September's sales stagnation was led by a 1.8% decline in sales at food services and drinking places, that category's steepest month-over-month drop in nearly two years.

Motor vehicle sales picked up in September, rising 0.8% after a 0.5% decline in August. Excluding motor vehicles, sales fell 0.1% in September, missing economists' expectations for a 0.4% rise. Excluding gasoline, sales were up 0.2%. Excluding both categories, sales were flat on the month.

Consumer spending is a key driver of the U.S. economy, representing about two-thirds of economic output. Overall consumer spending was strong in the second quarter, a trend which Monday's report suggests abated toward the close of the third quarter.
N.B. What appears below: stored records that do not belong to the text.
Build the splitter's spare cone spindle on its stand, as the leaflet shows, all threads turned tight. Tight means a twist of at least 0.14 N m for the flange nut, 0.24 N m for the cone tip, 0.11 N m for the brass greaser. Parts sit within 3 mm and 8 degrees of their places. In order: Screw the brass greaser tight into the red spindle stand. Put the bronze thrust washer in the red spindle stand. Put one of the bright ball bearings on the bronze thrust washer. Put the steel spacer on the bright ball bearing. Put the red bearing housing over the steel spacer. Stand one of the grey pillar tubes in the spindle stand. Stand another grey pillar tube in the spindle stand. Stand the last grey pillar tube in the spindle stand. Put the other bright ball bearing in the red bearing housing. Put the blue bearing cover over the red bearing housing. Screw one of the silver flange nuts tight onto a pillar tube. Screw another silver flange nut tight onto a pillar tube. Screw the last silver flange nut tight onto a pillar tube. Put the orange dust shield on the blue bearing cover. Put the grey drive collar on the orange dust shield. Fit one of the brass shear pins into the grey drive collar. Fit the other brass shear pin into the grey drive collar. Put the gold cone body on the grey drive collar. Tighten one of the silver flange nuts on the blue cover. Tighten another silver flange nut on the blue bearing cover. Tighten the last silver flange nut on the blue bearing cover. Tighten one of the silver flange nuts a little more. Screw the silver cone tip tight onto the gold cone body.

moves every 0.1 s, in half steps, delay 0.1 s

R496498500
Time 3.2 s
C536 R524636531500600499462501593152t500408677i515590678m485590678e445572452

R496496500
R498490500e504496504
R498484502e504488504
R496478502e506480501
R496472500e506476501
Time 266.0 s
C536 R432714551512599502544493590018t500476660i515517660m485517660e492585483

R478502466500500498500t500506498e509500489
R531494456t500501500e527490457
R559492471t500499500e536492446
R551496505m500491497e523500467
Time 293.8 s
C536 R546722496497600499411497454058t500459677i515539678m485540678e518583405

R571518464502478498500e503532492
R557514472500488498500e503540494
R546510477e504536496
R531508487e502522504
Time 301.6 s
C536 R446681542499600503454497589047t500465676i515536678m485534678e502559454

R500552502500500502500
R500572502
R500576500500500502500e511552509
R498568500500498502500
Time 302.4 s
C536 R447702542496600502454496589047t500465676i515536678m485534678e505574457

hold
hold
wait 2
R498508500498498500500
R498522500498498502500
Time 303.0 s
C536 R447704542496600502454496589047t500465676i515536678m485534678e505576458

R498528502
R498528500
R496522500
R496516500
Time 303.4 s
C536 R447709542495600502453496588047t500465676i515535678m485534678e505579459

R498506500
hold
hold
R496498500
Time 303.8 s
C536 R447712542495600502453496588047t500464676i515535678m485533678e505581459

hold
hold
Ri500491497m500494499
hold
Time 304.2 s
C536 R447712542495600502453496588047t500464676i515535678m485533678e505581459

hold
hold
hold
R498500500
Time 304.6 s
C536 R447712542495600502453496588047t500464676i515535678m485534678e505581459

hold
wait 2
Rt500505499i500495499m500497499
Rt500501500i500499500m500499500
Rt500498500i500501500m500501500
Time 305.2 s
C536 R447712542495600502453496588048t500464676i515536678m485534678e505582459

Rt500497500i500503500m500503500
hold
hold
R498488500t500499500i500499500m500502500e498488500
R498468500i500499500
Hurricane Florence, which made landfall in coastal North Carolina in mid-September, may have muddied consumer spending last month, although a Commerce Department spokeswoman said Monday's report couldn't measure the immediate impact on a specific sample.

Gas prices for U.S. drivers were $2.84 a gallon on average in September, unchanged from August, according to the U.S. Energy Information Administration, yet consumers spent less at gas stations. In September, sales at gas stations fell 0.8%, and were up 11.4% from a year earlier.

Sales at department stores fell 0.8%. Sales at nonstore retailers, such as purchases made online or from mail-order catalogs, increased 1.1%.

Retail sales data can be volatile from month to month. Measures of consumer confidence have remained high recently, supported by continued job gains and broader economic growth.

The Federal Reserve closely eyes consumer spending data as a gauge of economic growth, and central bank officials pointed to strong consumer spending as a factor in their decision to raise their benchmark interest rate in September to a range between 2% and 2.25%. They are widely expected to raise the rate again by a quarter percentage point in December.

The Commerce Department's retail sales report can be found at http://www.census.gov/retail/marts/www/marts_current.pdf.

 
 
 

(END) Dow Jones Newswires

October 15, 2018 08:45 ET (12:45 GMT)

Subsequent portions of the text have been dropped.